While St. Peter famously declares, "Art and religion (they are the same thing, in the end, of course)" (PH 69), in Mosquitoes the link is a facile murmur: "Artistic temperament . . . so spiritual" (M 20). But at one point art and religion appear to be the same thing in the end, even on Faulkner's beached yacht: Dawson Fairchild is accused of clinging to "his conviction [about American art] for the old reason: it's good enough to live with and comfortable to die with-like a belief in immortality. Insurance against doubt or alarm" (184).
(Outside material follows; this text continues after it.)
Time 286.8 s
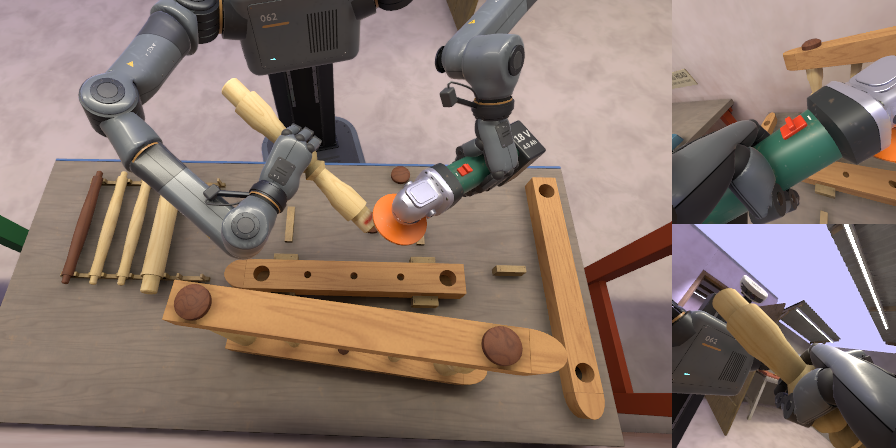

Turning to Cather's second ideational triad, Faulkner also tries his hand, in Mosquitoes, at connections to be made between chance, utility, and design. Cather crystallizes these possibilities most succinctly in "Tom Outland's Story," which begins by stressing chance: in Tom's job as a call boy he must retrieve men from their games of chance behind the Ruby Light saloon. The theme proceeds through Tom's chance discovery of Cliff City and ends with his going off to war on the chance that he will find Roddy Blake. Once by chance ensconced on the Blue Mesa, Tom hears Father Duchene describe the cliff dwellers in terms of the useful designs of their lives, designs based on utility: "Their life, compared to that of our roving Navajos, must have been quite complex. There is unquestionably a distinct feeling for design in what you call the Cliff City. Buildings are not grouped like that by pure accident, though convenience probably had much to do with it. Convenience often dictates very sound design" (PH 219).

The resultant city is recognized by a Catholic priest as "a sacred spot" where people "built themselves into this mesa and humanized it" (221). St. Peter struggles with the same triadic conundrum of chance-utility-design: "All the most important things in his life, St. Peter sometimes reflected, had been determined by chance. His education in France had been an accident. His married life had been happy largely through a circumstance with which neither he nor his wife had anything to do.... Tom Outland had been a stroke of chance he couldn't possibly have imagined . . . it was all fantastic" (257).

In the wake of such chances, St. Peter holds on to the forms that imply both "cruel biological necessities" (21) and the designs of his domestic life. That is, he holds tight to the utilitarian forms that by chance come to represent patterns or designs his life has fallen into. He holds chance, utility, and design together in his mind to symbolize wholeness-as Melville's Ishmael holds the triad of chance-free will-necessity. It is in such a frame of mind that St. Peter thinks, "His career, his wife, his family, were not his life at all, but a chain of events which had happened to him. All these things had nothing to do with the person he was in the beginning" (264).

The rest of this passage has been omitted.